Злой Сатурн - страница 3

стр.

Накрытый зеленой шинелью, Артамон томился уже целые сутки. Почерневший от боли, он ждал смерти как избавления от тяжкой муки.

— Сынка, Андрюшку, не оставь! — шептал Артамон, сжимая горячей рукой ладонь Василия. — Воспитай сироту.

— О том не кручинься, чай, одного роду. Как сказал, так и сделаю.

Артамон благодарно взглянул на Василия, хотел что-то добавить, но вздрогнул и замер.

По остановившемуся взгляду раненого понял Василий: конец.

— Прими, господи, душу раба твоего, — пробормотал он, стянув с головы запыленную треуголку…

Глава вторая

Еще под Нарвой государь Петр Алексеевич обратил внимание на Василия Татищева, в то время безусого юнца, только что окончившего артиллерийскую школу.

Кроме артиллерии и фортификации знал Татищев планиметрию и землемерию, горное и железное дело. Бойко писал и говорил на трех иноземных языках: польском, немецком и французском…

Отменный отзыв президента Берг-коллегии графа Брюса, учеником которого был Василий, решил дело. Помогло и то, что на глазах государя славно бил Татищев из своей батареи врага и, будучи ранен, не оставил поля сражения.

О чем говорил в тот день государь с артиллерийским поручиком, знали они двое да канцлер Шафиров (а этот умел держать язык за зубами), только известно стало, что перед Татищевым открылась широкая дорога к чинам и наградам, на которой, однако, нетрудно и шею сломать.

Уже поздно вечером, когда войска остановились на ночлег, разыскал Василий свою батарею. На самом краю села, в покосившейся набок избушке, крытой соломой, денщик приготовил поручику лежанку из охапки сена.

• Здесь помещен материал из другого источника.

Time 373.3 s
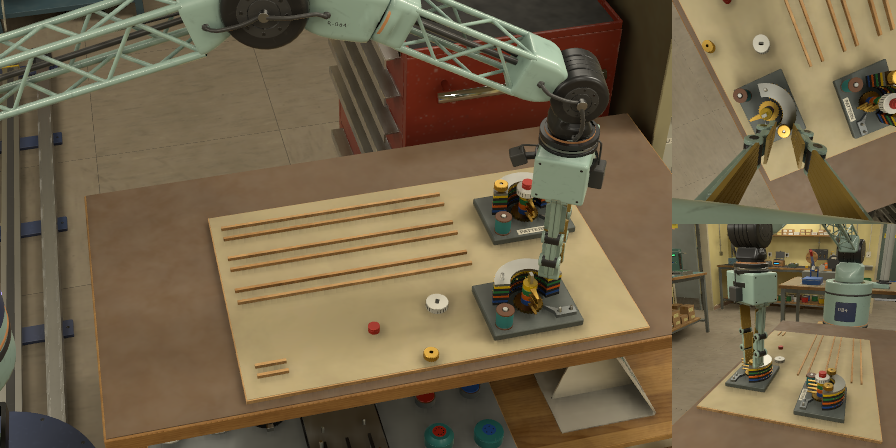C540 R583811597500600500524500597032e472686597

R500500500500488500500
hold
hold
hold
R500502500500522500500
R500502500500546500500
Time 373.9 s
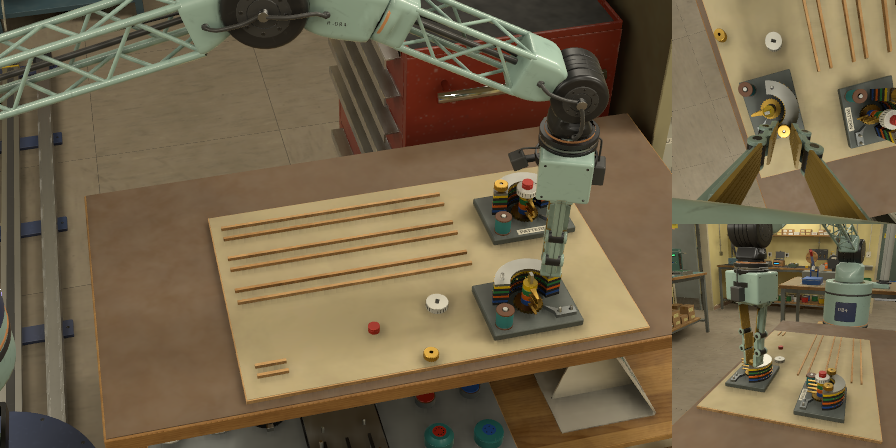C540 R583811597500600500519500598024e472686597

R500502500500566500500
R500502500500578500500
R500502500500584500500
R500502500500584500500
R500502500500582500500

Постлав на стол полотенце, выставил штоф водки и вареного петуха, незадолго до того оравшего на заборе.

Помывшись и закусив, поручик вызвал Ерофея.

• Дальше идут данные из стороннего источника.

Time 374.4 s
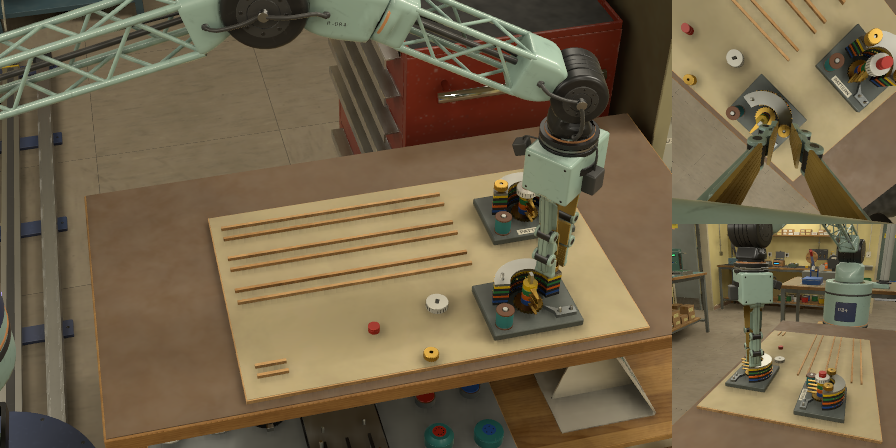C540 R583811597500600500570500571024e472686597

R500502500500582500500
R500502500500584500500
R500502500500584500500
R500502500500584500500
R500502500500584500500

— Та-акс… — протянул, рассматривая побледневшего пушкаря. — Солдат мутишь? Аль забыл, что за воровские слова ноздри рвут?

Ложкин повалился Татищеву в ноги.

— Ну ладно, ладно! Вставай! На сей раз милую. Только в войсках оставаться тебе не след. Начальство про твои речи проведает — милости не жди. Сам знаешь, у нас суд да расправа короткие. Посему отправляйся с моей эстафетой в Смоленск. Разыщешь дом дворянина Татищева. Заберешь мальца Андрейку, сына покойного сержанта Артамона Татищева, и — немедля в мою вотчину. Чтоб не задержали как дезертира, вот тебе бумага: сам полковник по моей просьбе подписал. А это — на прокорм!

Вытащив кошелек, поручик передал его Ерофею:

— Возьмешь моего запасного гнедого. С мальчонком останешься в вотчине, доглядывать будешь. Старосте я все отписал, отдашь письмо. Ну, с богом! Езжай!


Ночь была темная, только на севере вспыхивали и гасли зарницы. Тихо шелестели под ветром обступившие дорогу вязы. Ерофей настегивал коня: время смутное, как бы на худых людишек не напороться. Лишь когда стало светать, перешел на легкую рысь и в первом же постоялом дворе дал коню отдых, а себе разрешил добрую чарку.

В Смоленск добрался к вечеру следующего дня. Старый, подслеповатый дед открыл калитку и долго рассматривал солдата из-под ладони.

— Кто такой? Ась? Не слышу! Да ты, сынок, громче, тугой я. Ась? Все равно не слышу. Ты с Аверьяном потолкуй. Эй, Аверьян! — надтреснутым голоском крикнул дед. — Подь сюда! Вот нечистый дух, опять, поди, в кабак уволокся.

— Тутось я, чего глотку дерешь? — недовольно пробурчал появившийся на крыльце высокий, плечистый парень.

Почесываясь со сна, он выслушал Ерофея, равнодушно обронил:

— Помер, значит, барин! Ну-ну, царствие небесное, теперь ему ни забот, ни хлопот!

— У тебя, видать, и на земле хлопот-то немного, — насмешливо откликнулся пушкарь, рассматривая заспанное, оплывшее лицо Аверьяна.

Отряхнув пыль, солдат вошел в дом. В низкой светлице его встретила сморщенная старушка.

— Проходи, проходи, касатик, — с поклоном приветствовала она гостя. — Вот садись за стол, я сейчас тебе поснедать принесу.

Ерофей присел и, пока старушка хлопотала, оглядел комнату. Из каждого угла выглядывали бедность и запустение: голые потемневшие стены, засиженный мухами киот, заткнутое подушкой окно… На потолке — серые от пыли разводы паутины.

— Не по-господски живете, мамаша. У моего родителя изба и то приглядней будет.